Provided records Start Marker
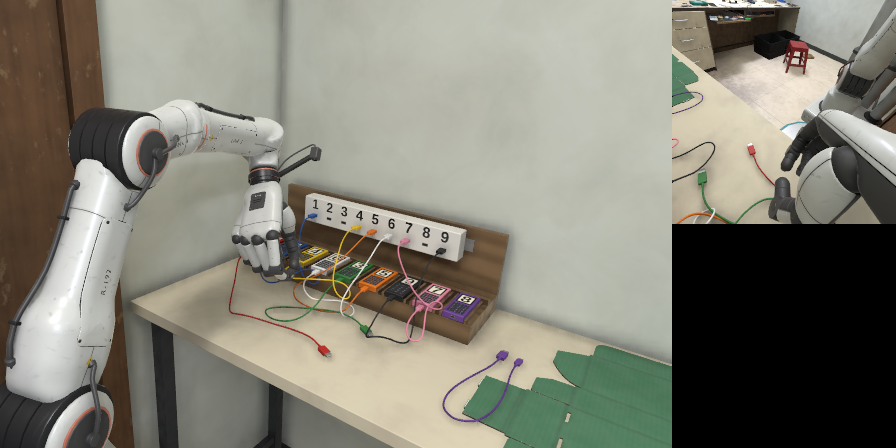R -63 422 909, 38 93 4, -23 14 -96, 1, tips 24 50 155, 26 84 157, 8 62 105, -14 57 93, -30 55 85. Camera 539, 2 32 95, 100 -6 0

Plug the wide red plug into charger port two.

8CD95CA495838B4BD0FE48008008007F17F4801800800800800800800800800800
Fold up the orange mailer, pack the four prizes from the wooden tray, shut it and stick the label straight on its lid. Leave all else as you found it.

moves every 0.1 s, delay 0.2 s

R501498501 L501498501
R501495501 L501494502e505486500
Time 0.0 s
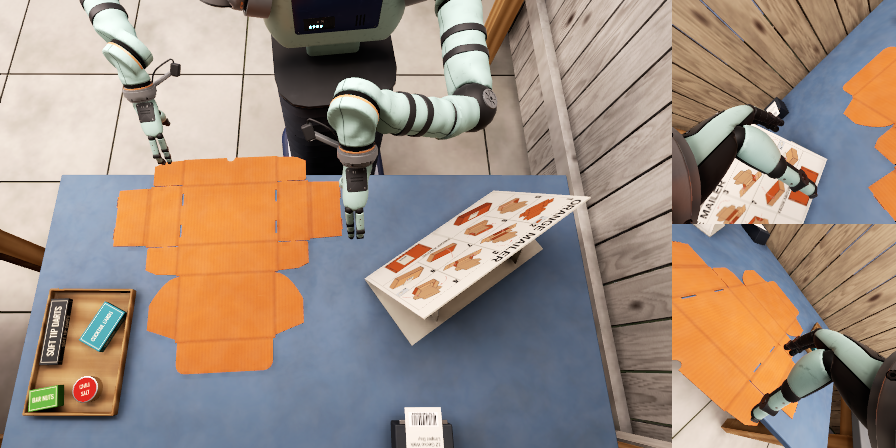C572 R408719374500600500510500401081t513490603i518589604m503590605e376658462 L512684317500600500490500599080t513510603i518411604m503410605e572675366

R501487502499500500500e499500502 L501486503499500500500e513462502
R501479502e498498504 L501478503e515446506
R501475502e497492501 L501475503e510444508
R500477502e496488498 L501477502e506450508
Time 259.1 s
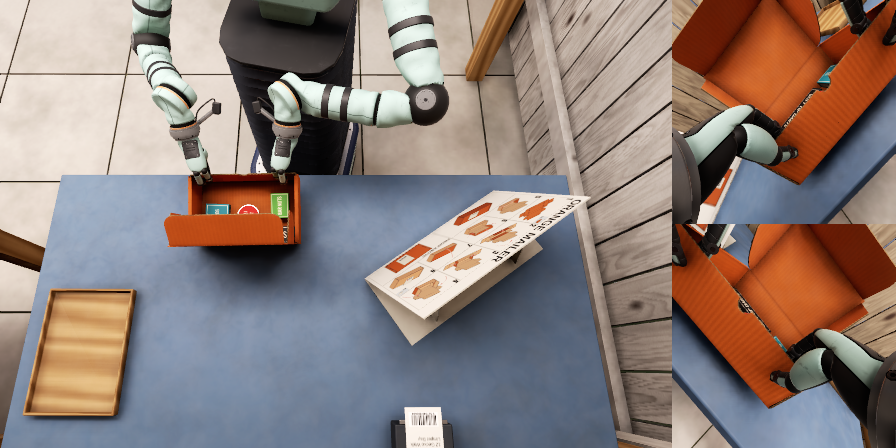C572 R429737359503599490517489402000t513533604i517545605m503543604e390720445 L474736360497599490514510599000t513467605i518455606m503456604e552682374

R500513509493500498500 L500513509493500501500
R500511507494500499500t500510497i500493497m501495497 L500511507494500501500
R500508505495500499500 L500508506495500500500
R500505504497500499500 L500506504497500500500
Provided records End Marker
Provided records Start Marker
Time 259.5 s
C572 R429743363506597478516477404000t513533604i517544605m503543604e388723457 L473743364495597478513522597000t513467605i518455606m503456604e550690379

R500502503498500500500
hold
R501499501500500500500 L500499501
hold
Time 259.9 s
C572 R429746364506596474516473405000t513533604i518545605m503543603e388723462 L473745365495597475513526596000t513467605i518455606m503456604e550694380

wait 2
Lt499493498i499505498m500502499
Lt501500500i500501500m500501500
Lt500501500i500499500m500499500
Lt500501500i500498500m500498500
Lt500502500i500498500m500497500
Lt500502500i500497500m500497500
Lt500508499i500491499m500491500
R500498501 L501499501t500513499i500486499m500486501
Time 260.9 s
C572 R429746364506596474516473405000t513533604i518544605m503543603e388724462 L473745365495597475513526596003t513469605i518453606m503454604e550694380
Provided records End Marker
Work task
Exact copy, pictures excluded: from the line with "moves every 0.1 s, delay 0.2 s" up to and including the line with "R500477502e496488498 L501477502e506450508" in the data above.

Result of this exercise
moves every 0.1 s, delay 0.2 s

R501498501 L501498501
R501495501 L501494502e505486500
Time 0.0 s
C572 R408719374500600500510500401081t513490603i518589604m503590605e376658462 L512684317500600500490500599080t513510603i518411604m503410605e572675366

R501487502499500500500e499500502 L501486503499500500500e513462502
R501479502e498498504 L501478503e515446506
R501475502e497492501 L501475503e510444508
R500477502e496488498 L501477502e506450508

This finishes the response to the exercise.